L’annuncio del Vangelo è prima di tutto, annuncio di una Buona Novella, di una notizia luminosa, inattesa, promettente. Questo annuncio ha senso ed efficacia solo se scaturisce da questo terreno di “profonda fraternità umana”. Prima di tutto preoccupiamoci di far sentire all’altro che siamo come lui, che viviamo di ciò che vive lui. È sulla base di questa “simpatia” iniziale che si crea il terreno fertile dove può crescere l’annuncio del Vangelo.
Lo sguardo a cui ci invita il Papa è quello di condividere, con le persone che incontriamo, la lieta notizia che noi stessi abbiamo ricevuto e che ha cambiato la nostra vita.
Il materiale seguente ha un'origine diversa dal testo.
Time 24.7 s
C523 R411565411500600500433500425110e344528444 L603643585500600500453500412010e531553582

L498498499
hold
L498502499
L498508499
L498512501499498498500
Grazie a questa speranza l’esistenza terrena non è solamente il passare da un’esperienza all’altra, da un’emozione all’altra, da una consolazione a una delusione, da una gioia a un dolore, per poi finire senza un perché. Gesù Cristo è venuto a raccontare all’uomo il Pensiero che all’inizio dei tempi ha generato tutto ciò che è. Lui, la Parola del Padre, ha mostrato all’uomo il cuore di Dio, quell’incontenibile amore che ha avuto l’ardore, il coraggio, potremmo dire la follia, di intraprendere l’avventura della creazione.
Il Papa ci invita a guardare l’uomo, ogni uomo (non corriamo subito alla valutazione morale, non scivoliamo in quel giudizio travestito di oggettività che si chiama pregiudizio), come una benedizione, un bene per me, un bene per il mondo. Quando si vive la propria fede come una serie di comportamenti, come un luogo per ricercare un’accettazione sociale, come oppio per placare le paure profonde, non si possiede l’energia fondamentale dell’annuncio: la gioia. Il cristianesimo diventa la scelta del “no” piuttosto che quella del “sì”. Questi cristiani del “capretto” (così li chiamano con riferimento alla parabola del Padre misericordioso, conosciuta anche come parabola del figliol prodigo) tendono a ridurre il cristianesimo alla loro sensibilità e cogliere il messaggio di Cristo in modo parziale. Penso che abbiate notato anche voi come ci si fissa su alcuni peccati o alcune vie (quelle che corrispondono più alla propria sensibilità o debolezza) trascurando tanti altri aspetti. Così c’è chi sottolinea soprattutto gli aspetti sociali, chi quelli educativi, chi quelli spirituali e così via. Tutta questa “struttura” appesantisce e toglie lo slancio che è proprio di Dio e del suo amore.
Gesù ci ha insegnato lo stile di Dio. Anche di fronte a peccatori pubblici ha colto l’amore che, in modo sbagliato, hanno cercato. A volte quando mi trovo con giovani che hanno commesso vari errori, mi rendo conto che dietro a questo loro sbagliare c’era una ricerca vera, in molti casi sincera, di felicità. Hanno poi sbagliato la strada ma il modo migliore per aiutarli è proprio partire da questa sincera ricerca di gioia.
Questo è quell’accompagnare, quel riscaldare il cuore, quella vicinanza, quella prossimità di cui ci parla il Papa.
Sono 25 anni che confesso e direi che proprio questo ministero mi ha educato a questo stile. Ogni persona va presa sul serio, va accolta ed aiutata. Come dice il Pontefice vi sono molti modi per lavarsi le mani dinanzi all’altro. Il rigorismo e il lassismo (figlio del relativismo) sono entrambi modi per non farsi carico di chi si ha di fronte.